Correct implementation of the bubble sort with a while loop
def bubble_sort(list)
return list if list.size <= 1 # already sorted
swapped = true
while swapped do
swapped = false
0.upto(list.size-2) do |i|
if list[i] > list[i+1]
list[i], list[i+1] = list[i+1], list[i] # swap values
swapped = true
end
end
end
list
end
arr = [4,2,5,1]
loop until arr.each_cons(2).with_index.none?{|(x,y),i| arr[i],arr[i+1] = y,x if x > y}
p arr #=> [1, 2, 4, 5]
Source
def bubble_sort(list)
return list if list.size <= 1 # already sorted
loop do
swapped = false
0.upto(list.size-2) do |i|
if list[i] > list[i+1]
list[i], list[i+1] = list[i+1], list[i] # swap values
swapped = true
end
end
break unless swapped
end
list
end
Although I would certainly recommend something with a better run-time than bubblesort :)
Here's my version of the top answer. It calls size on the array only once instead of every loop. It doesn't compare elements once they have moved to the end of the array.
And the while loop quits one loop sooner. You're done once you've gone through the whole array and only did one swap, so no need to do another with 0 swaps.
def bubble_sort(list)
iterations = list.size - 2
return list unless iterations > 0 # already sorted
swaps = 2
while swaps > 1 do
swaps = 0
0.upto(iterations) do |i|
if list[i] > list[i + 1]
list[i], list[i + 1] = list[i + 1], list[i] # swap values
swaps += 1
end
end
iterations -= 1
end
list
end
Running this test takes 25% less time.
that_array = this_array = [22,66,4,44,5,7,392,22,8,77,33,118,99,6,1,62,29,14,139,2]

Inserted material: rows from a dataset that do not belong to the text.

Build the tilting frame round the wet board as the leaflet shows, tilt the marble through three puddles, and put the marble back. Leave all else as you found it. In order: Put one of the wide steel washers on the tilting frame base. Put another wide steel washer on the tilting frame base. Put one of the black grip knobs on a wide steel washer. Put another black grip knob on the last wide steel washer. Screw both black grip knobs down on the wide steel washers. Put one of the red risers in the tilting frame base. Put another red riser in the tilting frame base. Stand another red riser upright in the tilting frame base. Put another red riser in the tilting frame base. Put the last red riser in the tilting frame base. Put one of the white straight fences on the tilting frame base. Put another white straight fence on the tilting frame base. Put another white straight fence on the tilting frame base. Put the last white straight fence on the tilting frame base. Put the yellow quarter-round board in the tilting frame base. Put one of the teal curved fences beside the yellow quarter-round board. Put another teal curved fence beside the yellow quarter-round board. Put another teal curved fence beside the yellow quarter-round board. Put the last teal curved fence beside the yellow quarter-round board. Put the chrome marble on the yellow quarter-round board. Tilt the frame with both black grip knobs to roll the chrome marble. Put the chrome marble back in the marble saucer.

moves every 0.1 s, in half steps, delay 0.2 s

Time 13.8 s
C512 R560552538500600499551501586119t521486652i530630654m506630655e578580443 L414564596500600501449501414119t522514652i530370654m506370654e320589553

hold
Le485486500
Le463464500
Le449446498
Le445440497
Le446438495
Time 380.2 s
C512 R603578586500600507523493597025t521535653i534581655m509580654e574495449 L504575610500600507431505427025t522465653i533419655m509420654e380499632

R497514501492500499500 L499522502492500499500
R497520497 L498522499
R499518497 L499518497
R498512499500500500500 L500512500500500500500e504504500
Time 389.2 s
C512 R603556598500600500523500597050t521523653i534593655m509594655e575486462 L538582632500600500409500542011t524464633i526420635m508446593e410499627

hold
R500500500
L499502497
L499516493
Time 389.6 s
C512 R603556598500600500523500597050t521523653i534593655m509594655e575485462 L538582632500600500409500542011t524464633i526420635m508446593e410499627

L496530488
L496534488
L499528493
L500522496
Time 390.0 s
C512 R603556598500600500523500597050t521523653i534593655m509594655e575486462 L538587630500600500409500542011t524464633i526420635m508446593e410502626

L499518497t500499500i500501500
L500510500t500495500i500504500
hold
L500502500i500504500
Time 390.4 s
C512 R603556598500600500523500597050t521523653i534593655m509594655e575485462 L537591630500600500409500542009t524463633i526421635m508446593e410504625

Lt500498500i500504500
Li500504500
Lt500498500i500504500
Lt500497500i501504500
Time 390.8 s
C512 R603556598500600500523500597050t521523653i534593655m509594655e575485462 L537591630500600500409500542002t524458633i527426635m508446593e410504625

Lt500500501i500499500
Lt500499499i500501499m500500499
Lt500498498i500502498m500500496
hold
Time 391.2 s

49.times {|variable| that_array = that_array + this_array}
bubble_sort that_array
Just re-writing #VanDarg's code to use a while loop
(note: code not tested... run at your own peril)
def bubble_sort(list)
return list if list.size <= 1 # already sorted
swapped = true
while swapped
swapped = false # maybe this time, we won't find a swap
0.upto(list.size-2) do |i|
if list[i] > list[i+1]
list[i], list[i+1] = list[i+1], list[i] # swap values
swapped = true # found a swap... keep going
end
end
end
list
end
Edit: updated swapped-values because bubble sort keeps sorting while there are still swaps being made - as soon as it finds no more swaps, it stops sorting. Note, this does not follow #Doug's code, but does conform with #cLuv's fix
def bubble_sort array
array.each do
swap_count = 0
array.each_with_index do |a, index|
break if index == (array.length - 1)
if a > array[index+1]
array[index],array[index+1] = array[index +1], array[index]
swap_count += 1
end
end
break if swap_count == 0 # this means it's ordered
end
array
end
The straight forward:
def bubble_sort(n)
return n if n.length <= 1
0.upto(n.length - 1) do |t|
0.upto(n.length - 2 - t) do |i|
if n[i] > n[i + 1]
n[i], n[i + 1] = n[i + 1], n[i]
end
end
end
n
end
If you don't want to use this funny swapping line (IMO):
arr[i], arr[j] = arr[j], arr[i]
here's my take:
def bubble_sort(arr)
temp = 0
arr.each do |i|
i = 0
j = 1
while (j < arr.length)
if arr[i] > arr[j]
temp = arr[i]
arr[i] = arr[j]
arr[j] = temp
p arr
end
i+=1
j+=1
end
end
arr
end
Old school
def bubble_sort(random_numbers)
for i in 0..random_numbers.size
for j in i+1..random_numbers.size-1
random_numbers[i], random_numbers[j] = random_numbers[j], random_numbers[i] if(random_numbers[i] > random_numbers[j])
end
end
random_numbers
end
class Array
a = [6, 5, 4, 3, 2, 1]
n = a.length
for j in 0..n-1
for i in 0..n - 2 - j
if a[i]>a[i+1]
tmp = a[i]
a[i] = a[i+1]
a[i+1] = tmp
end
end
end
puts a.inspect
end
Here's my take using the operator XOR:
def bubble(arr)
n = arr.size - 1
k = 1
loop do
swapped = false
0.upto(n-k) do |i|
if arr[i] > arr[i+1]
xor = arr[i]^arr[i+1]
arr[i] = xor^arr[i]
arr[i+1] = xor^arr[i+1]
swapped = true
end
end
break unless swapped
k +=1
end
return arr
end
Another, slightly different naming.
def bubble_sort(list)
return list if list.size <= 1
not_sorted = true
while not_sorted
not_sorted = false
0.upto(list.size - 2) do |i|
if list[i] > list[i + 1]
list[i], list[i + 1] = list[i + 1], list[i]
not_sorted = true
end
end
end
list
end
def bubbleSort(list)
sorted = false
until sorted
sorted = true
for i in 0..(list.length - 2)
if list[i] > list[i + 1]
sorted = false
list[i], list[i + 1] = list[i + 1], list[i]
end
end
end
return list
end
Here is my code. I like using the (arr.length-1). For loops you can also use such iterations such as until, while, for, upto, loop do, etc. Fun to try different things to see how it functions.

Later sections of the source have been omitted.